If github_owner or github_repo are empty, update checking is disabled gracefully and the UI shows a disabled/check-failed state instead of affecting app startup.

Private Repositories

For private GitHub repositories, configure a fine-grained GitHub token with read-only access to repository metadata/releases. Prefer an environment variable so the token is not committed:

EASM_UPDATES_GITHUB_TOKEN=github_pat_...

Because config keys map to EASM_ environment variables, this overrides:

updates:
  github_token: ""

You can also place github_token in a private, uncommitted runtime config file, but do not commit tokens to the repository. The backend uses this token only for the GitHub API request and never returns it through /api/v1/admin/updates/* or the frontend UI.

Current Version

The backend exposes the current version through the existing version endpoint and uses it for update comparison. In normal deployments, set only app.version; leave updates.current_version empty.

Current version is selected in this order:

  1. Go build-time value, if supplied with ldflags such as -X main.version=v0.1.5.
  2. updates.current_version, if explicitly configured.
  3. app.version from config.

For normal releases, leave updates.current_version empty and update only app.version.

GitHub Release Check

The backend calls:

GET https://api.github.com/repos/{owner}/{repo}/releases/latest

It parses:

  • tag_name
  • name
  • body
  • html_url
  • published_at
  • prerelease
  • draft

Draft releases are ignored. Prereleases are ignored unless allowed by configuration.

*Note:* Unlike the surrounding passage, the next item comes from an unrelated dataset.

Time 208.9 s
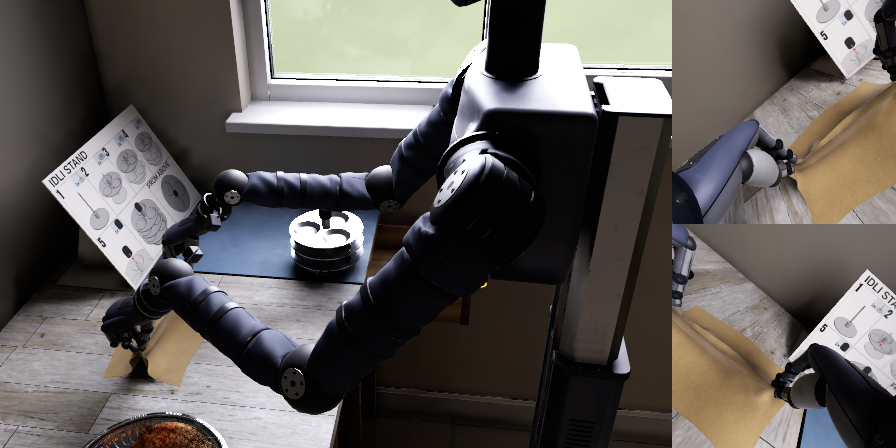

GitHub errors and network failures are non-fatal. They are returned in the update status response and displayed in the UI.

Common 404 causes:

  • github_owner or github_repo does not exactly match the repository path
  • the repository is private and the configured token is missing, expired, or does not have access to that repository
  • the API container was not recreated after adding EASM_UPDATES_GITHUB_TOKEN
  • the repository has tags but no published GitHub Release
  • the only releases are draft releases or prereleases while allow_prereleases is disabled

For GitHub Releases, a tag alone is not enough. Publish a release from the GitHub Releases tab, for example v0.1.5, so /releases/latest can return it.

API

Admin-only endpoints:

GET  /api/v1/admin/updates/status
POST /api/v1/admin/updates/check

status uses the configured cache interval. check forces a refresh from GitHub.

Example response:

{
  "enabled": true,
  "current_version": "v0.1.5",
  "latest_version": "v0.1.6",
  "update_available": true,
  "release_name": "v0.1.6 Polaris",
  "release_notes": "...",
  "release_url": "https://github.com/example/hxEASM/releases/tag/v0.1.6",
  "published_at": "2026-06-09T10:00:00Z",
  "checked_at": "2026-06-09T12:00:00Z",
  "error": ""
}

Version Comparison

Version comparison is intentionally small and dependency-free:

  • strips a leading v
  • ignores suffixes such as Polaris, build metadata, or prerelease text for numeric comparison
  • compares semantic version parts numerically, so v0.1.10 is newer than v0.1.9
  • falls back to string inequality if parsing fails

UI Behavior

Admins see Update Center in Settings under Administration.

The panel shows:

  • current version
  • latest version
  • status badge
  • last checked time
  • release notes in a collapsible section
  • GitHub release link
  • Check now button
  • copyable update commands

Admins also see a top banner when an update is available:

New version available: v0.1.6

The banner is not shown to hacker or client users.

Manual Update Commands

The UI only copies commands. It never executes them.

Source deployment:

git pull && docker compose up -d --build

Image deployment:

docker compose pull && docker compose up -d

Why One-Click Update Is Not Implemented

Self-updating a running security platform is risky. It would require command execution, write access to the deployment directory, process restarts, and possibly Docker socket access. Those capabilities increase the blast radius of any admin session compromise or implementation bug.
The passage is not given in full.